A Next.js route can be ready before an external service can reach it. GitHub webhooks, OAuth callbacks, mobile previews, and teammate reviews all need a real HTTPS origin with provider headers, redirects, cookies, and request logs on the path the app will actually serve.

rstream lets that existing Next.js server keep its normal shape while giving it a public entrypoint. The app still runs through next dev, next start, or a self-hosted Node process, while the tunnel is created outbound from the machine that owns the app. External requests arrive at the same App Router pages, route handlers, middleware, cookies, redirects, and logs you already use.

This guide focuses on serving the Next.js application itself through rstream.
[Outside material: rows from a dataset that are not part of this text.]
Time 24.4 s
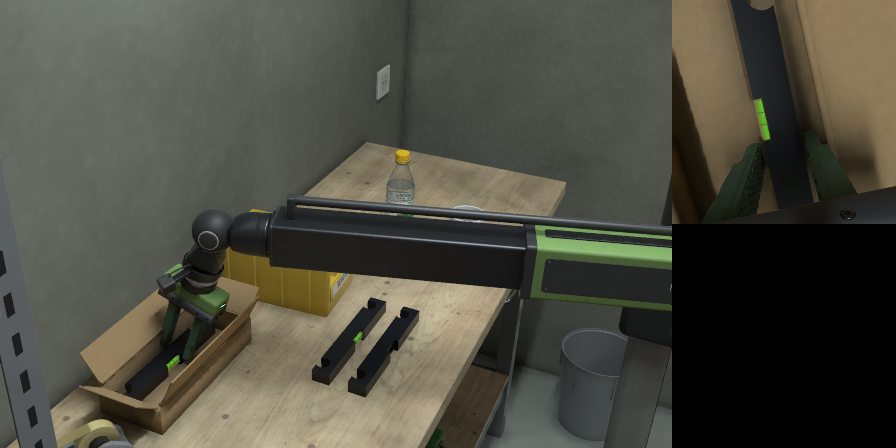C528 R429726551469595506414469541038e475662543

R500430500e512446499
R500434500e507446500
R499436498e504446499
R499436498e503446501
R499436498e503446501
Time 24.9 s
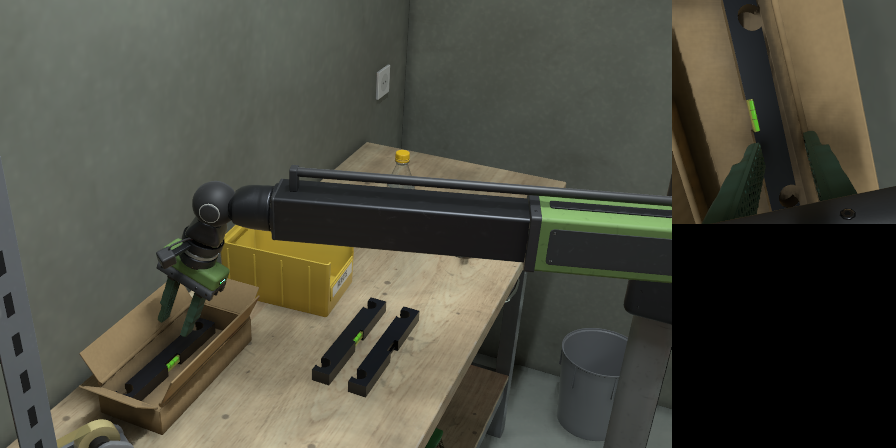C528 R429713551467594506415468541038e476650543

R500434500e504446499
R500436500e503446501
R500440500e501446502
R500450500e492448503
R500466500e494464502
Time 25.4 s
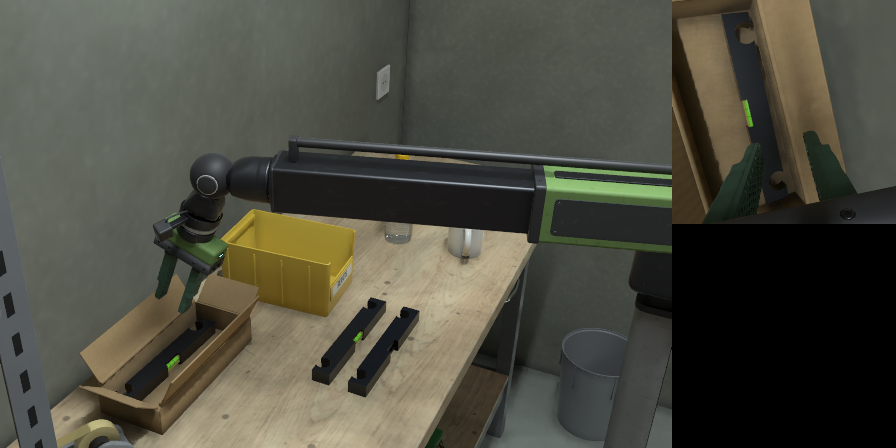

A separate pattern is to use a deployed Next.js product as a control plane that lists tunnels, issues short-lived access, or provisions resources for users and devices; that architecture is covered in Build a Next.js WebRTC Video Platform with rstream.

This guide presents two paths. The CLI sidecar adds rstream to an existing app through npm scripts. The SDK-managed server creates the tunnel from the self-hosted Node process when labels, auth, stable domain selection, reconnect behavior, and shutdown belong in application code.

PathUse it when
CLI tunnel sidecarYou already have a Next.js app and want the fastest additive setup. Next.js keeps running with next dev, next start, or your existing scripts.
SDK managed serverYou self-host the Node process and want tunnel creation, labels, auth, stable domain selection, reconnect behavior, and shutdown inside application code.

Both paths keep the Next.js application itself as the HTTP server. rstream provides the public entrypoint and the outbound connection to the engine.

Add a CLI tunnel sidecar to an existing app

The CLI setup keeps the Next.js server on its normal port and runs a rstream tunnel process next to it.

GitHub, Stripe, OAuth provider, phone, teammate
        |
        | HTTPS request
        v
rstream public URL
        |
        | outbound tunnel session
        v
localhost:3000
        |
        | Next.js App Router pages and route handlers
        v
your application

For an existing repository, this is the fastest path because it exposes the app while preserving Next.js startup, request logs, code reloads, and development assets.

Install concurrently, then add a dedicated tunnel script and a combined development script.

npm install --save-dev concurrently
{
  "scripts": {
    "dev": "next dev",
    "tunnel": "rstream forward 3000 --name nextjs-preview --label service=nextjs --label env=dev",
    "dev:tunnel": "concurrently -k --raw \"npm run dev\" \"npm run tunnel\""
  }
}

Run the combined script to start Next.js and the tunnel together.

npm run dev:tunnel

Next.js keeps printing its normal development output. The rstream process prints the public URL that belongs in a webhook provider, OAuth callback configuration, mobile test device, or teammate preview.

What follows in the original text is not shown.